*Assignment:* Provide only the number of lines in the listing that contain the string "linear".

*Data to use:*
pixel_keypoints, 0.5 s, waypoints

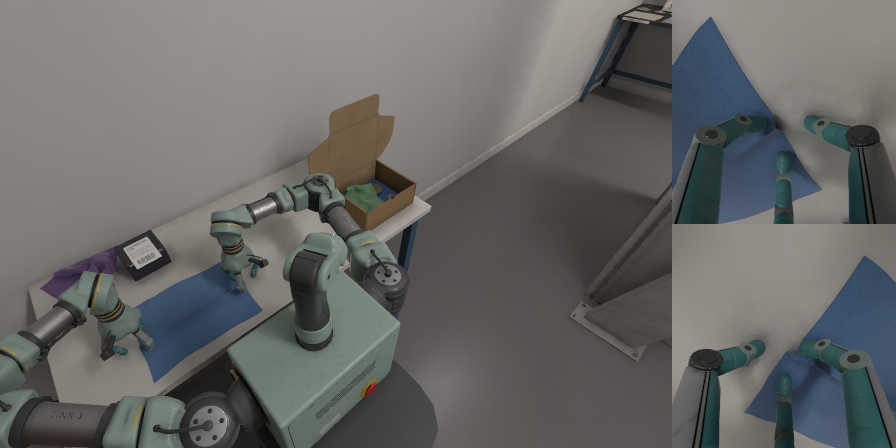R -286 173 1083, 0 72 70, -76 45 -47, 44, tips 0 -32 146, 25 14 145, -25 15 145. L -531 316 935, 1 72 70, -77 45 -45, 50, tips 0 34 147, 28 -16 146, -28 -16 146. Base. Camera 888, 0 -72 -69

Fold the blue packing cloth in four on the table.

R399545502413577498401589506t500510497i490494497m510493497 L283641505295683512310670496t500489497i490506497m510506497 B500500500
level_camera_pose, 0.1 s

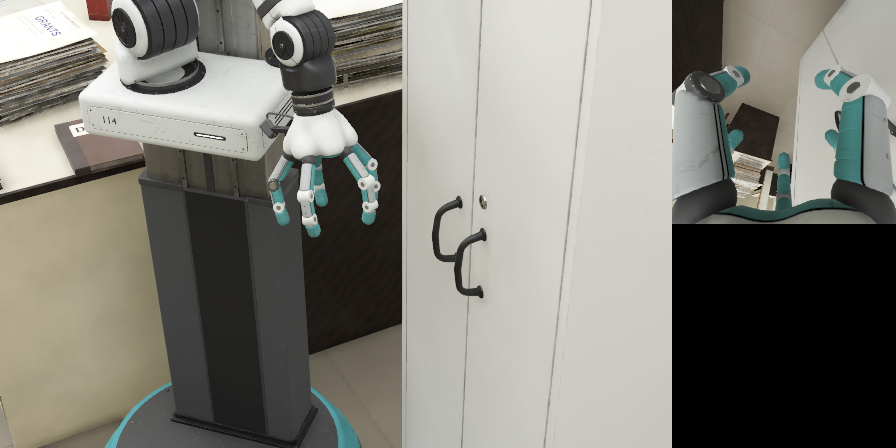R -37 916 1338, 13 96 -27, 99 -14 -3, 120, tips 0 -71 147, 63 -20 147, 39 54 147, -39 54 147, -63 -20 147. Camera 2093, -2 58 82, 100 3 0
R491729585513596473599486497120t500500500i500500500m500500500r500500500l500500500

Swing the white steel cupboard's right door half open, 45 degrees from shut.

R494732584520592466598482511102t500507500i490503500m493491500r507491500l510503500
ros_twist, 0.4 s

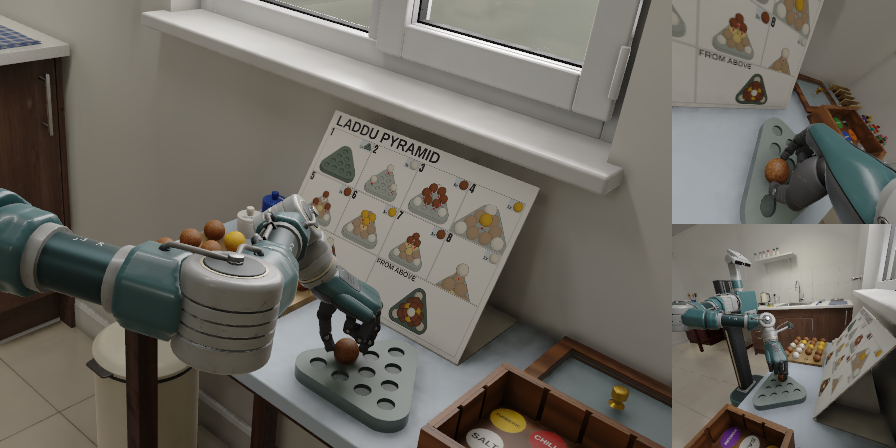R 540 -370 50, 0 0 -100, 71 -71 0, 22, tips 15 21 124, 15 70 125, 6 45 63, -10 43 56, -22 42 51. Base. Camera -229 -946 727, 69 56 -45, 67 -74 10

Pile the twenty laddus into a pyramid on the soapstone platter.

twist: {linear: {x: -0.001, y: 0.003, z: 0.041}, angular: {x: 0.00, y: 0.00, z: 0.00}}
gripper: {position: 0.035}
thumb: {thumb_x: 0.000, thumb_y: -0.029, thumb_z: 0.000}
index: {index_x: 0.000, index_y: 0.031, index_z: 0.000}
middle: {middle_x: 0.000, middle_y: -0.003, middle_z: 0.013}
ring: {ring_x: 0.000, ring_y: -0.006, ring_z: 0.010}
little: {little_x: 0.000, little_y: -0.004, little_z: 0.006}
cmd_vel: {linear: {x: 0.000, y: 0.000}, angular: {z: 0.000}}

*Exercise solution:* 2